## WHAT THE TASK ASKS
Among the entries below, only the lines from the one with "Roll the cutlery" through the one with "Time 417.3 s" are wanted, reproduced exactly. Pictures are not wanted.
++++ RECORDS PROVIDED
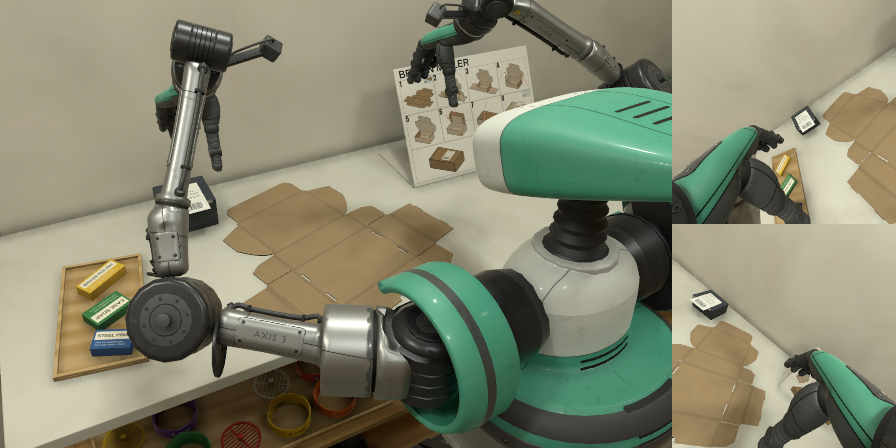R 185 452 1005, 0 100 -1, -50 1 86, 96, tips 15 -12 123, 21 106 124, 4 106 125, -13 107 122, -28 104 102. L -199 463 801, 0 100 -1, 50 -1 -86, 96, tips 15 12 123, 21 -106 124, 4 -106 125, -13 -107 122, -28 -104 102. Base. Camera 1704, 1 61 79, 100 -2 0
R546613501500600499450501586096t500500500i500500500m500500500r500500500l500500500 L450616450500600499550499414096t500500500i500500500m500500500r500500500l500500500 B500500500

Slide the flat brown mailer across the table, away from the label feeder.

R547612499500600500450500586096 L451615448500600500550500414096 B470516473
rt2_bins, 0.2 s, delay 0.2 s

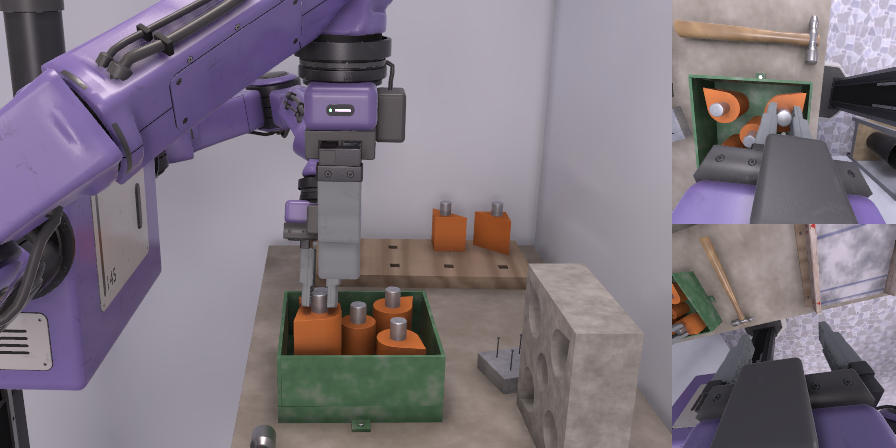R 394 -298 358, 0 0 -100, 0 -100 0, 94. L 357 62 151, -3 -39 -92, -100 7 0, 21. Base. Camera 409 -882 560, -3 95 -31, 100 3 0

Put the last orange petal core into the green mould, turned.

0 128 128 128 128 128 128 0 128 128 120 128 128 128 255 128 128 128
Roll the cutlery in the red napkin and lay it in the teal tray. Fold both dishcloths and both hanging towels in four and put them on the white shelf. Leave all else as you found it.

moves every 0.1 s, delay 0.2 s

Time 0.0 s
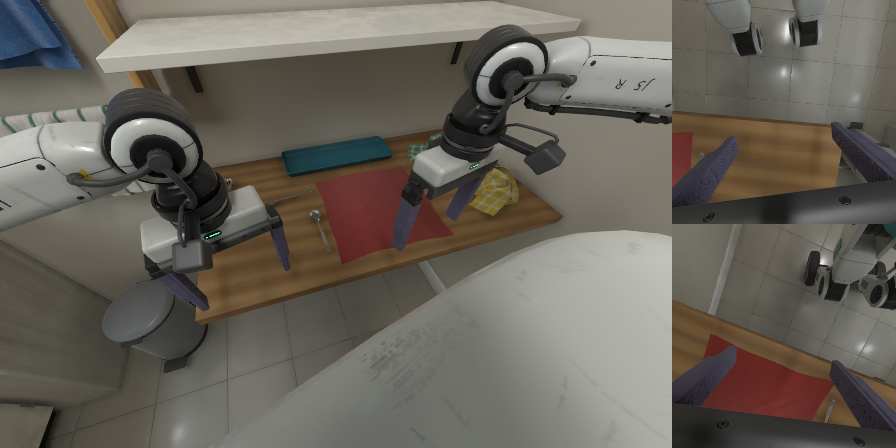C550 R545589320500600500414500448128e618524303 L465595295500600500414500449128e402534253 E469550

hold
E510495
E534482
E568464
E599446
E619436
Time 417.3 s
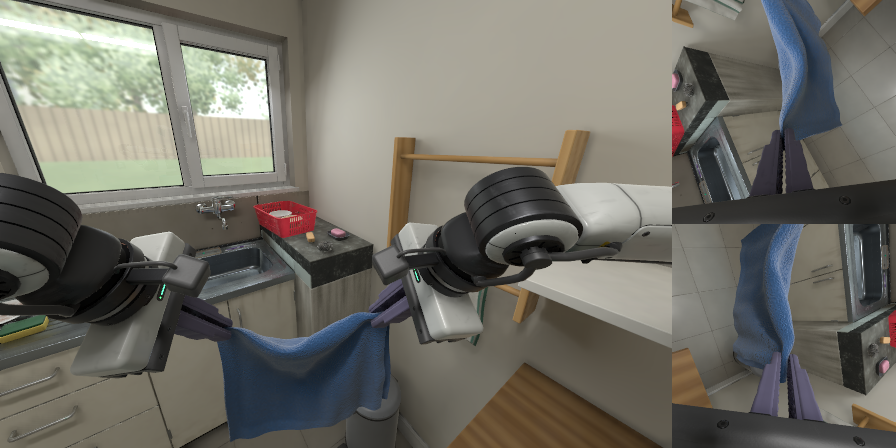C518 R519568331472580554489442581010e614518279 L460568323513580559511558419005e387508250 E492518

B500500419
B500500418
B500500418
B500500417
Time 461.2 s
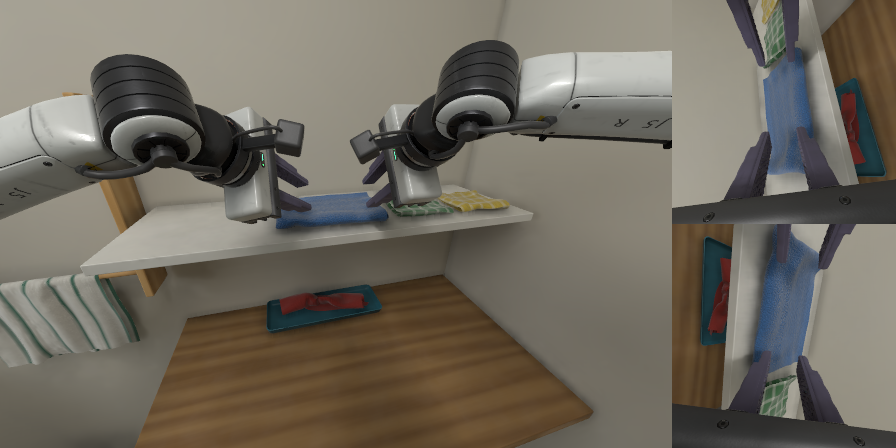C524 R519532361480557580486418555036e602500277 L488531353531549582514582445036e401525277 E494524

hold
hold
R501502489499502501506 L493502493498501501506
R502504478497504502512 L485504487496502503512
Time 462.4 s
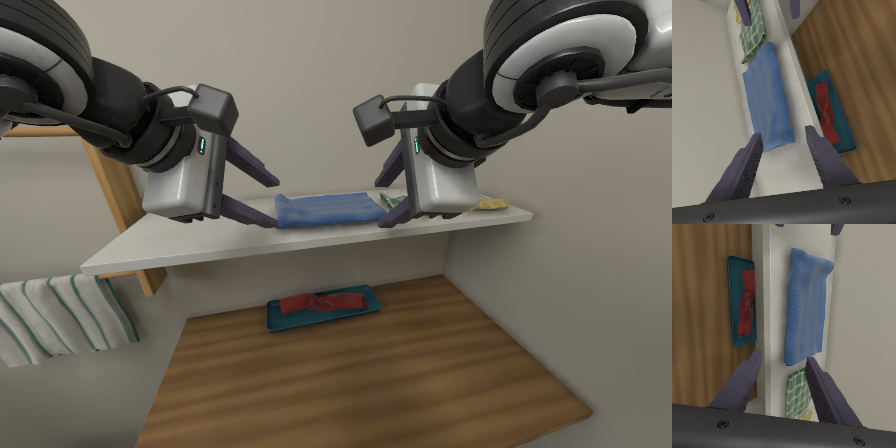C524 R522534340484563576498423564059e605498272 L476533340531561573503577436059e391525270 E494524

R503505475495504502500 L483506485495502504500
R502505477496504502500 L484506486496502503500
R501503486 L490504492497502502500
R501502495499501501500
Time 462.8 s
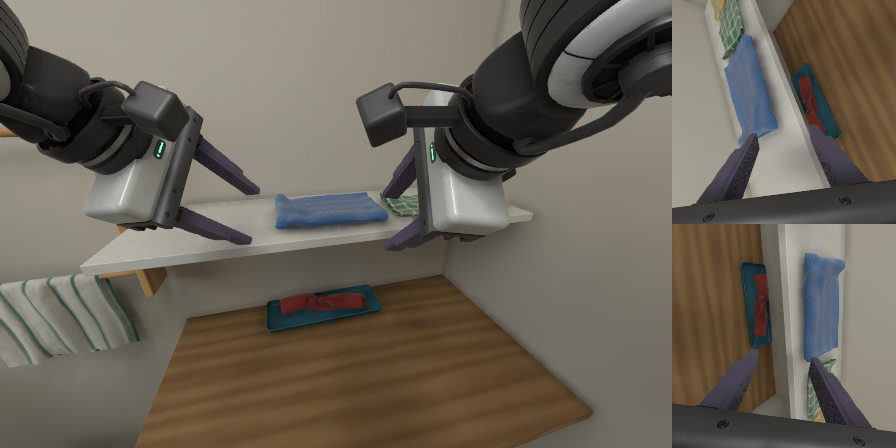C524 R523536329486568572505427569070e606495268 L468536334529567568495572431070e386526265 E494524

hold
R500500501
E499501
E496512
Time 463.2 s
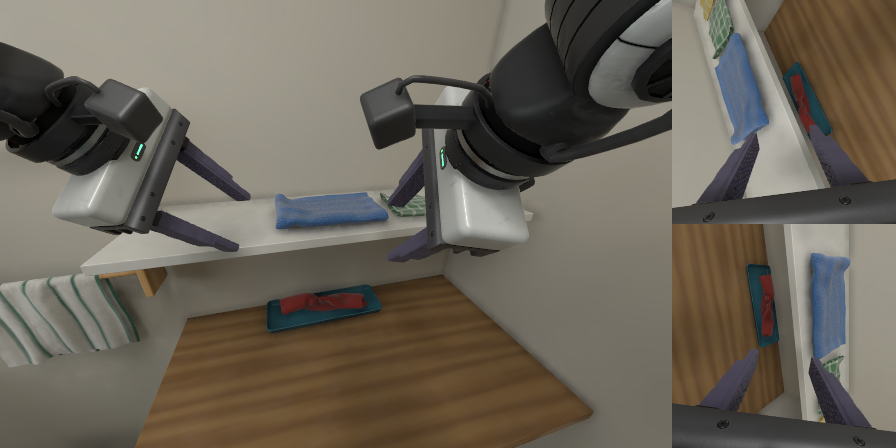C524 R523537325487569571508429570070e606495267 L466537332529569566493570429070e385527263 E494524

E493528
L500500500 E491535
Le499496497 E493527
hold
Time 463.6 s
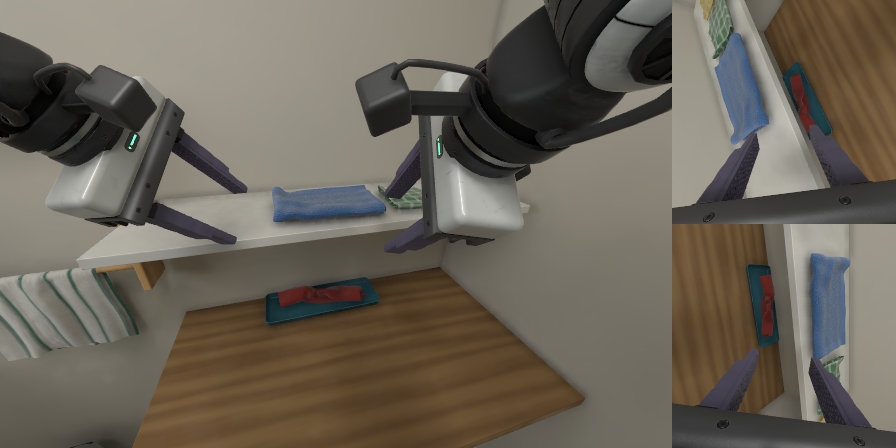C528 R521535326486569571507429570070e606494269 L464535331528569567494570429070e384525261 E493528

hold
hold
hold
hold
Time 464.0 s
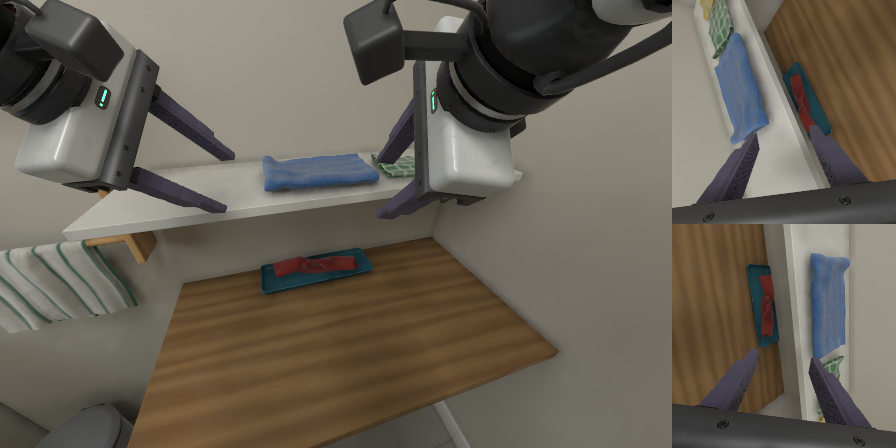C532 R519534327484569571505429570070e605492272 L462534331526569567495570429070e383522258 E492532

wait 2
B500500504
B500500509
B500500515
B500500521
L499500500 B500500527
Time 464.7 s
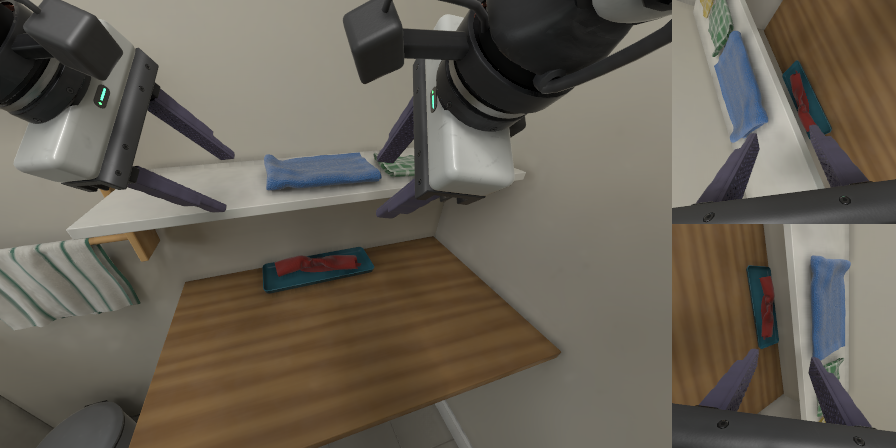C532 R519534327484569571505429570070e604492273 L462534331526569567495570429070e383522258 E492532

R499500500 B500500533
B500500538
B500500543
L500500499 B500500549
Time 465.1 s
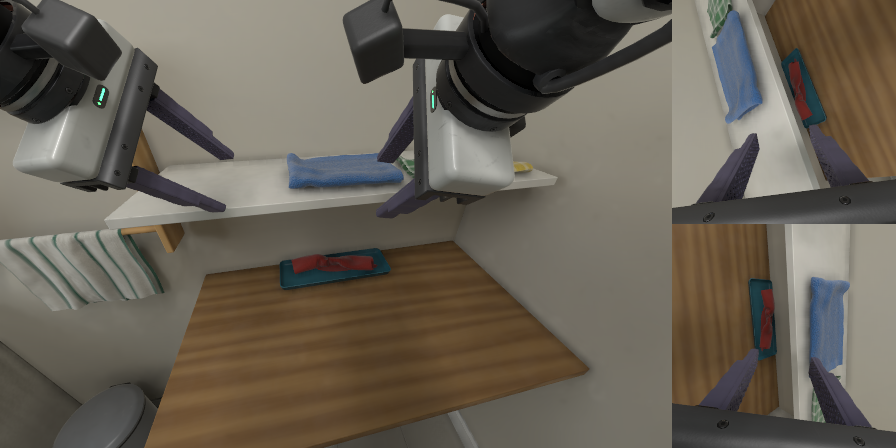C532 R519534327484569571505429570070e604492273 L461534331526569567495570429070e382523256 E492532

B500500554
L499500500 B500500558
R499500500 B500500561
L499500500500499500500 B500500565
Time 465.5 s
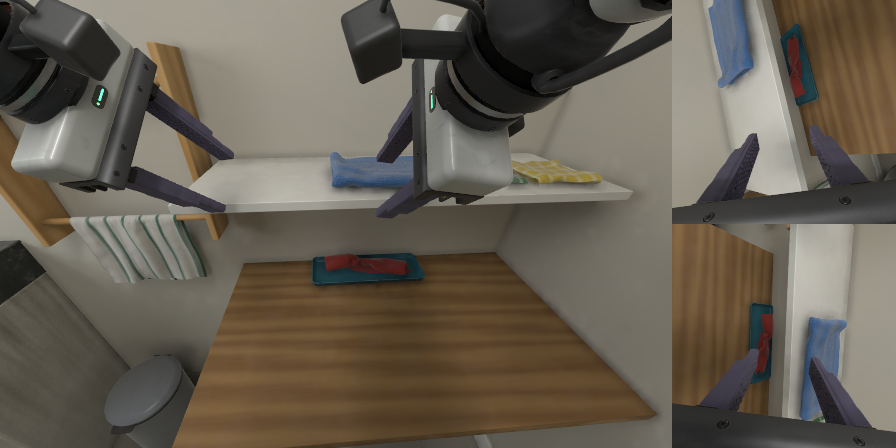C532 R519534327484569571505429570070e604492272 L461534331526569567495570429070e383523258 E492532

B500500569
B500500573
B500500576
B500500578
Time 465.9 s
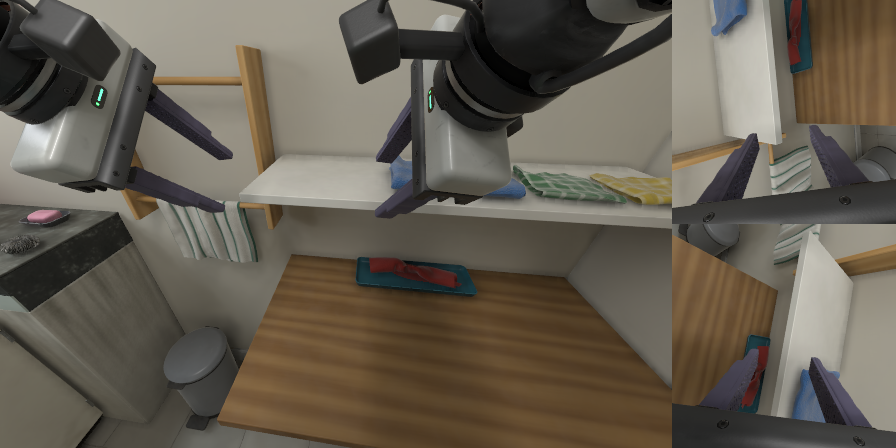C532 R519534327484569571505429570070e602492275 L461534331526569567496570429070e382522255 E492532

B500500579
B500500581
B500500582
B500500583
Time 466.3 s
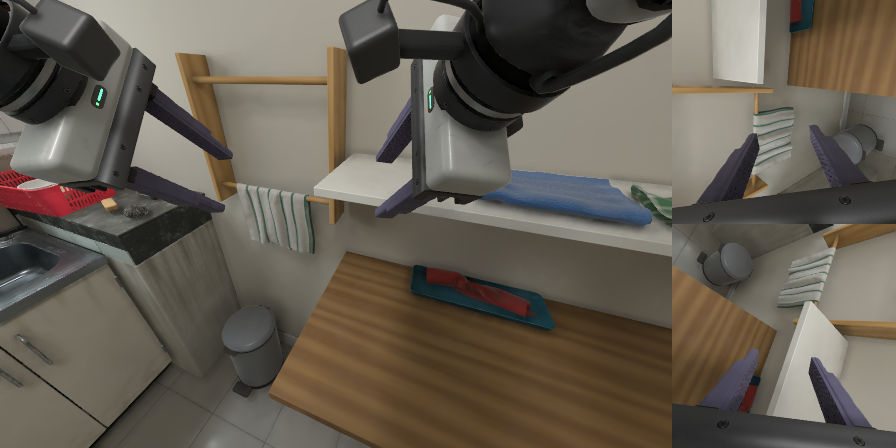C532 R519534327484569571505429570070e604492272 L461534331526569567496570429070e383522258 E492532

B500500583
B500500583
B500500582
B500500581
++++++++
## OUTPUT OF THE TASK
Roll the cutlery in the red napkin and lay it in the teal tray. Fold both dishcloths and both hanging towels in four and put them on the white shelf. Leave all else as you found it.

moves every 0.1 s, delay 0.2 s

Time 0.0 s
C550 R545589320500600500414500448128e618524303 L465595295500600500414500449128e402534253 E469550

hold
E510495
E534482
E568464
E599446
E619436
Time 417.3 s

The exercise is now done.